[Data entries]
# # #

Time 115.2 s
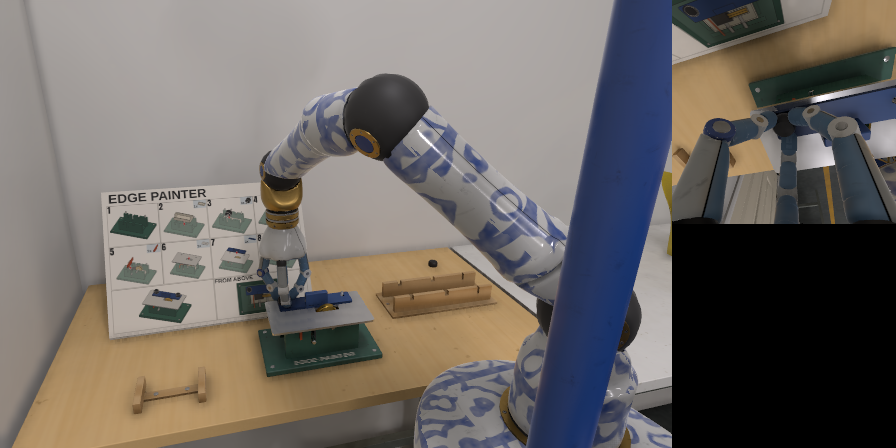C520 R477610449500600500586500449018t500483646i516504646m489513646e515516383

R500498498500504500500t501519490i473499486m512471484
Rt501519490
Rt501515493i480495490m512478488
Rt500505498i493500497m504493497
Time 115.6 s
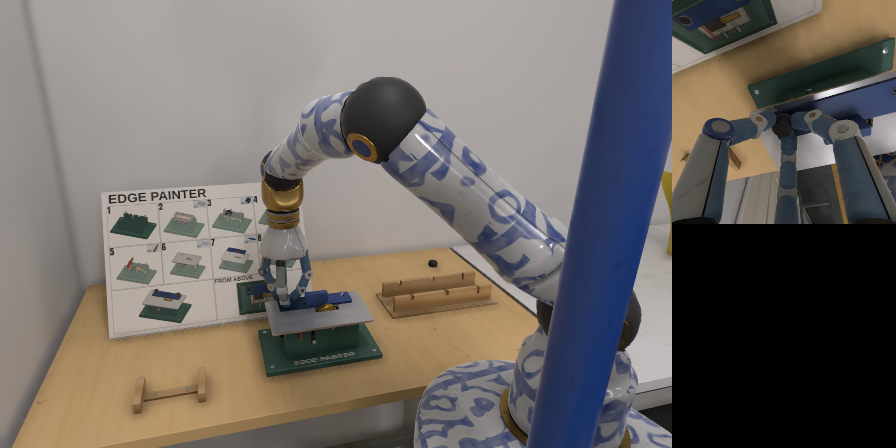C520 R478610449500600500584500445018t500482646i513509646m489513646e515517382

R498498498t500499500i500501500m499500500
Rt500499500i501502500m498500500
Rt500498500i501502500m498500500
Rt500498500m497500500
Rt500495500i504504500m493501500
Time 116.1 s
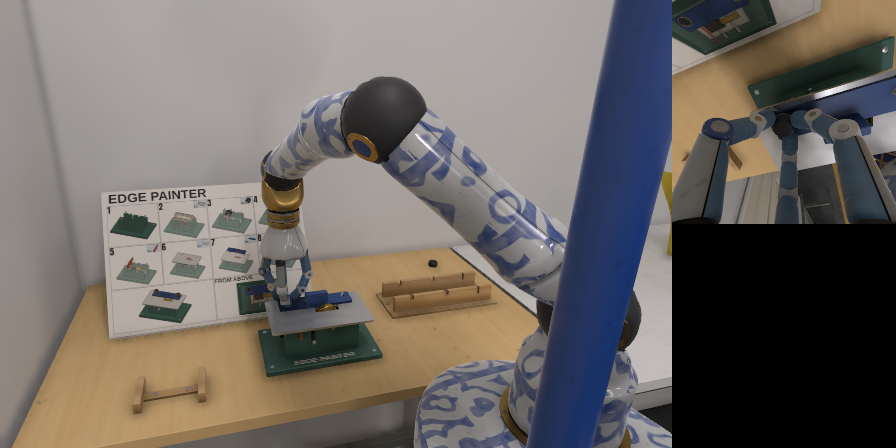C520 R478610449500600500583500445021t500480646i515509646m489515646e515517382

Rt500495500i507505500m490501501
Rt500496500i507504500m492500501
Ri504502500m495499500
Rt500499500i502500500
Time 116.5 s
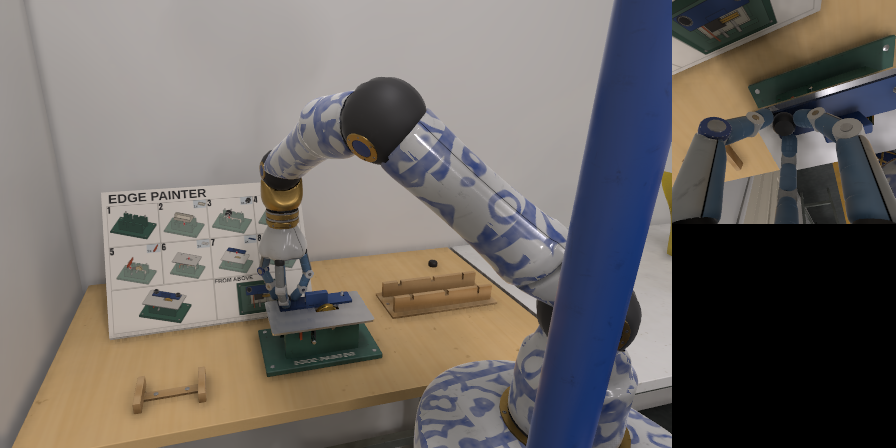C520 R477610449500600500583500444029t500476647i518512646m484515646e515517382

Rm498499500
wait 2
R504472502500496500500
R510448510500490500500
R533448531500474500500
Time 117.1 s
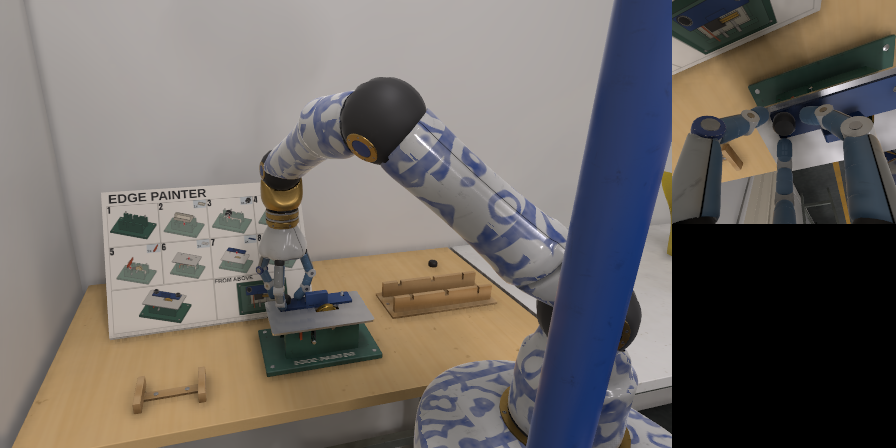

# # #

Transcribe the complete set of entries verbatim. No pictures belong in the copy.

Time 115.2 s
C520 R477610449500600500586500449018t500483646i516504646m489513646e515516383

R500498498500504500500t501519490i473499486m512471484
Rt501519490
Rt501515493i480495490m512478488
Rt500505498i493500497m504493497
Time 115.6 s
C520 R478610449500600500584500445018t500482646i513509646m489513646e515517382

R498498498t500499500i500501500m499500500
Rt500499500i501502500m498500500
Rt500498500i501502500m498500500
Rt500498500m497500500
Rt500495500i504504500m493501500
Time 116.1 s
C520 R478610449500600500583500445021t500480646i515509646m489515646e515517382

Rt500495500i507505500m490501501
Rt500496500i507504500m492500501
Ri504502500m495499500
Rt500499500i502500500
Time 116.5 s
C520 R477610449500600500583500444029t500476647i518512646m484515646e515517382

Rm498499500
wait 2
R504472502500496500500
R510448510500490500500
R533448531500474500500
Time 117.1 s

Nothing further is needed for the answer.